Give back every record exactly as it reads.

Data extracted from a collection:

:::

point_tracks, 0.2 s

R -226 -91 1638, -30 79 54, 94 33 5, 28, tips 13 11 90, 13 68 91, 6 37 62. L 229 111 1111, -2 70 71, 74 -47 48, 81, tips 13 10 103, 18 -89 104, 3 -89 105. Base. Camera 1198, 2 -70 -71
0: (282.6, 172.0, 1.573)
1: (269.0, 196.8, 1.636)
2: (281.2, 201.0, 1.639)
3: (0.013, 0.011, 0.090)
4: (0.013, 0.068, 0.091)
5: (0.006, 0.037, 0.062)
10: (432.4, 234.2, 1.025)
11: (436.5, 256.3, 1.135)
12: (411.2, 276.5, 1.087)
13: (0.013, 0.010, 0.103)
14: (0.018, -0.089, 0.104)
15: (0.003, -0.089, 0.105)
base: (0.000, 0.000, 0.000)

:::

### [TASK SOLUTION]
point_tracks, 0.2 s

R -226 -91 1638, -30 79 54, 94 33 5, 28, tips 13 11 90, 13 68 91, 6 37 62. L 229 111 1111, -2 70 71, 74 -47 48, 81, tips 13 10 103, 18 -89 104, 3 -89 105. Base. Camera 1198, 2 -70 -71
0: (282.6, 172.0, 1.573)
1: (269.0, 196.8, 1.636)
2: (281.2, 201.0, 1.639)
3: (0.013, 0.011, 0.090)
4: (0.013, 0.068, 0.091)
5: (0.006, 0.037, 0.062)
10: (432.4, 234.2, 1.025)
11: (436.5, 256.3, 1.135)
12: (411.2, 276.5, 1.087)
13: (0.013, 0.010, 0.103)
14: (0.018, -0.089, 0.104)
15: (0.003, -0.089, 0.105)
base: (0.000, 0.000, 0.000)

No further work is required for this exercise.